I have a triangle $ABC$ and a point $P$ with barycentric coordinates ($\alpha, \beta, \gamma)$ that I want to reflect about the sides $a,b$ and $c$.
Calculating the general expression for a displacement vector perpendicular to $c$ and then using $|PB|=|P'B|$, I got
$$P'=\left(\alpha+x, \beta-\frac{S_A}{c^2}x, \gamma-\frac{S_B}{c^2}x\right)$$
for the reflection about $c$, where
$$x=\frac{-a^2\left((\beta-1)(-\frac{S_B}{c^2})+\gamma(-\frac{S_A}{c^2})\right)-b^2\left(\gamma+\alpha(-\frac{S_B}{c^2})\right)-c^2\left(\alpha(-\frac{S_A}{c^2})+(\beta-1)\right)}{\frac{S_A}{c^2}+\frac{S_B}{c^2}-\frac{S_A S_B}{c^4}}$$
and
$$S_A=\frac{-a^2+b^2+c^2}{2}, S_B=\frac{a^2-b^2+c^2}{2}$$
is Conway's Notation.
Can anyone confirm this or provide an easier formula? Any help is appreciated.
Best Answer
Without loss of generaliy let $A=(x_1,y_1), B=(0,0), C(x_3,0)$ be the cartesian coordinates of triangle of reference ABC with $y_1>0$ and $x_3>0$.

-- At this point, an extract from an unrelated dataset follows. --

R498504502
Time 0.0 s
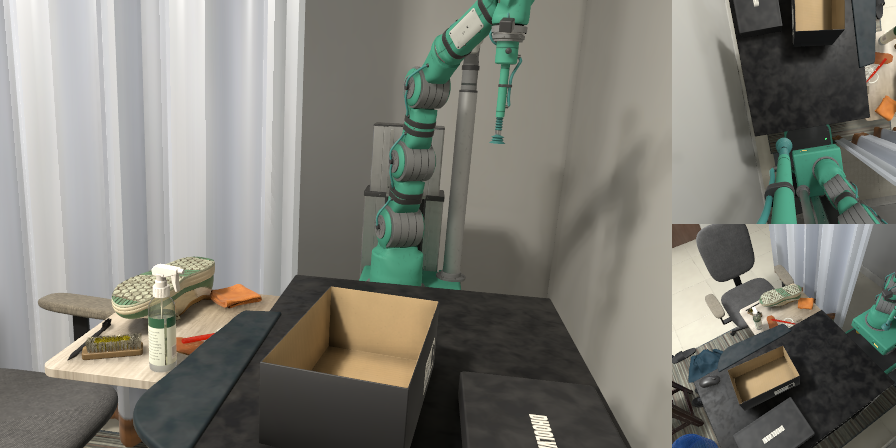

If $P=(\alpha, \beta,\gamma)$ are the absolute barycentric coordinates of point P, then its cartesian coordinates are $P=(x_0,y_0)=(\alpha x_1 +\gamma x_3, \alpha y_1)$.

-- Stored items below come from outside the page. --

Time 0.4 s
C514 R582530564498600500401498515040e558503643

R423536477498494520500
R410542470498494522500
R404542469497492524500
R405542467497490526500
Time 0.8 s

Let $P'$ be the projection of point P on side BC and $(0,\beta',\gamma')$ its absolute barycentric coordinates. Therefore its cartesian coordinates are $(x_0,0)$.
Besides that, by the definition of barycentric coordinates we have $$\gamma'={S_{P'AB}\over S_{ABC}}={(1/2)x_0y_1\over (1/2)x_3y_1}={x_0\over x_3}={\alpha x_1 +\gamma x_3\over x_3}=\gamma +{x_1\over x_3}\alpha$$ $$\gamma'=\gamma +{c\cos B\over a}\alpha$$ $$\gamma'=\gamma +{a^2+c^2-b^2\over 2a^2}\alpha$$
As for $\beta'$, since $\beta'=1-\gamma'$ and $\alpha+\beta+\gamma=1$, we get $$\beta'=\beta+{a^2+b^2-c^2\over 2a^2}\alpha$$
Therefore the barycentric absolute coordinates of the reflexion point of P about BC are
$$(-\alpha,\beta+{a^2+b^2-c^2\over a^2}\alpha,\gamma +{a^2+c^2-b^2\over a^2}\alpha)$$
In like manner we get similar formulas for the reflexion point of P about CA and AB.